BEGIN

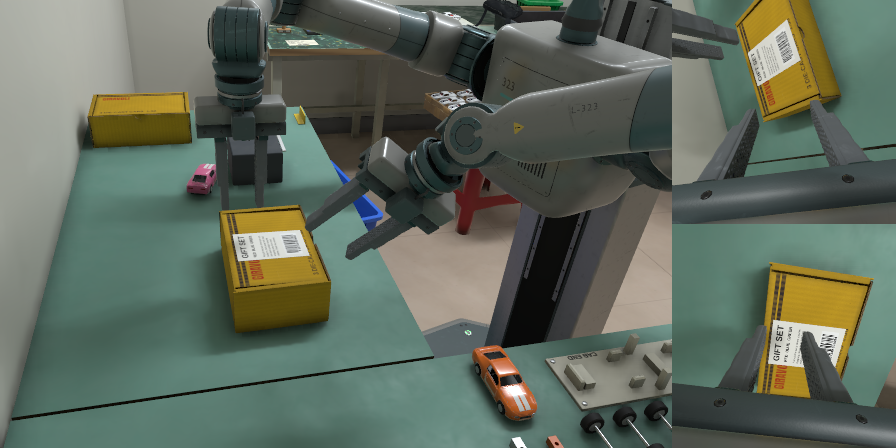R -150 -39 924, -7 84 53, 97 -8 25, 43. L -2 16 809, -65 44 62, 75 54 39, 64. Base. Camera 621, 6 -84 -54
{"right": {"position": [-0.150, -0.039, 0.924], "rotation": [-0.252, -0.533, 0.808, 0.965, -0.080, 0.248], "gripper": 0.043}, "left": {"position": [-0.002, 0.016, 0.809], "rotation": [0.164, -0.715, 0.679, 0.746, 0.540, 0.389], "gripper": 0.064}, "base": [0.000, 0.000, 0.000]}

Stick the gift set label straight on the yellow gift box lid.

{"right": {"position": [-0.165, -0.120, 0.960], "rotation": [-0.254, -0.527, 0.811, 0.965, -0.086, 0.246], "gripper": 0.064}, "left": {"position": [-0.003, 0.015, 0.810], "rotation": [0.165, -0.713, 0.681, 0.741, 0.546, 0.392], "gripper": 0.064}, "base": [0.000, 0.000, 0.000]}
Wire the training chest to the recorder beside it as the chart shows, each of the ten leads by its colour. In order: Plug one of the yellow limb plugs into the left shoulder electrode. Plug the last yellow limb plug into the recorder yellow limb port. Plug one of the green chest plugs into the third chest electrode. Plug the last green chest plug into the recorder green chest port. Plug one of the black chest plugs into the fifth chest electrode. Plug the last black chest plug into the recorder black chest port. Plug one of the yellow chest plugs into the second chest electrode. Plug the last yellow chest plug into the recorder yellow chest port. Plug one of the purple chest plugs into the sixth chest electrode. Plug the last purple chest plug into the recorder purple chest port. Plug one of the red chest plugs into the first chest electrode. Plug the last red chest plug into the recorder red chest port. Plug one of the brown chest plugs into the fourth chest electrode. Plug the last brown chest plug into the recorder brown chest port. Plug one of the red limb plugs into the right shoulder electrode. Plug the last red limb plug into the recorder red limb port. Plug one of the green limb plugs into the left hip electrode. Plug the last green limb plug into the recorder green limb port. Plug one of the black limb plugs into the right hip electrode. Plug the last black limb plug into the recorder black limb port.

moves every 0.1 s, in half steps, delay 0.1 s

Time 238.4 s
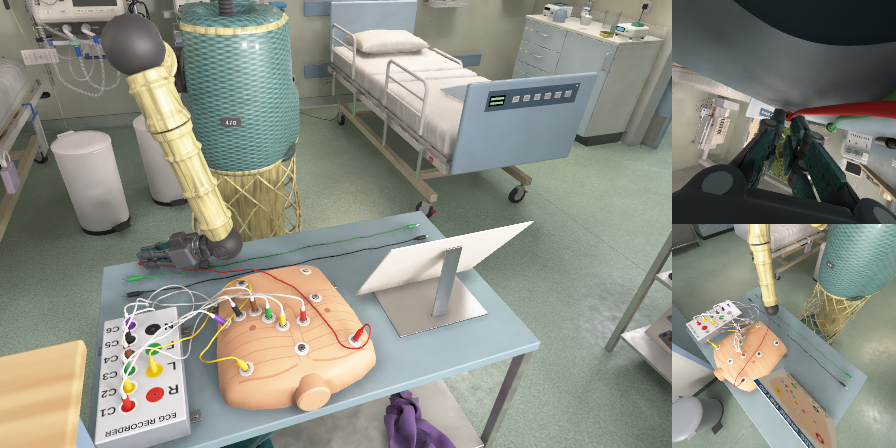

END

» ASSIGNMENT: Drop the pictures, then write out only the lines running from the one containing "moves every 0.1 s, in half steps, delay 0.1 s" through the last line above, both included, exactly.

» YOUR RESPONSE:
moves every 0.1 s, in half steps, delay 0.1 s

Time 238.4 s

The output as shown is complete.